2. Octopuses can be trained to retain memory

Research over the past 70 years has shown that octopuses can be trained to perform simple tasks. In a specific experiment, they can be taught to press a lever to be rewarded.


The octopus has also undergone vision tests in which it remembers a simple task and for this one eye is closed first and then the other. It was a long experiment, but the octopus performed better than other animals, such as pigeons.


3. They are very naughty

Three octopuses were included in the above lever experiment. They were named Albert, Bertrim and Charles.

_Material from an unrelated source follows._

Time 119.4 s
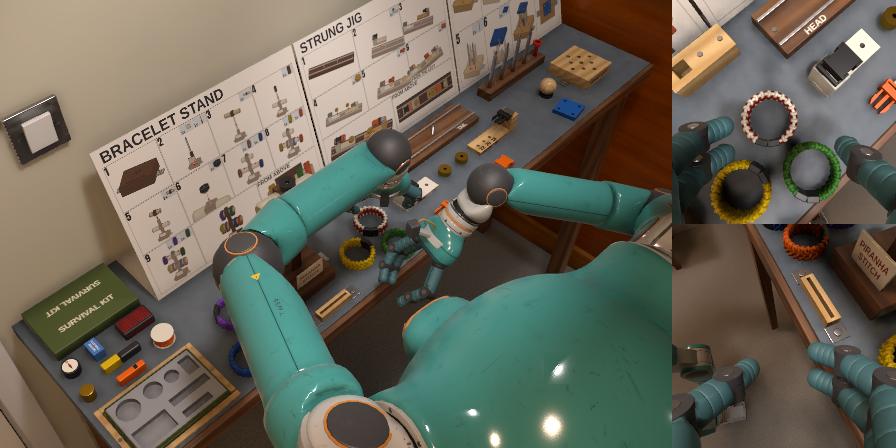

Albert and Bertram continued to succeed, but Charles sometimes failed to reach his goal and at one point broke his lever.


In addition, anyone who was experiencing it that day, Charles would hit him with streams of water.


Many aquariums have complaints about octopus mischief, such as striking water bulbs to turn off the lights in the room or short-circuiting through the water. At the University of Otago in New Zealand, it was so expensive that an octopus had to be released back into the sea.


4. Octopuses recognize different humans

An octopus in the same lab in New Zealand did not like a particular person on the lab staff. Apparently, there was no reason for that. Whenever the man passed by, he would throw about half a gallon of water on the man's back.


5. Octopus loves to play

Given his naughty nature, it is not surprising that he also enjoys playing. Some octopuses have been seen throwing empty bottles from one place to another in their tanks.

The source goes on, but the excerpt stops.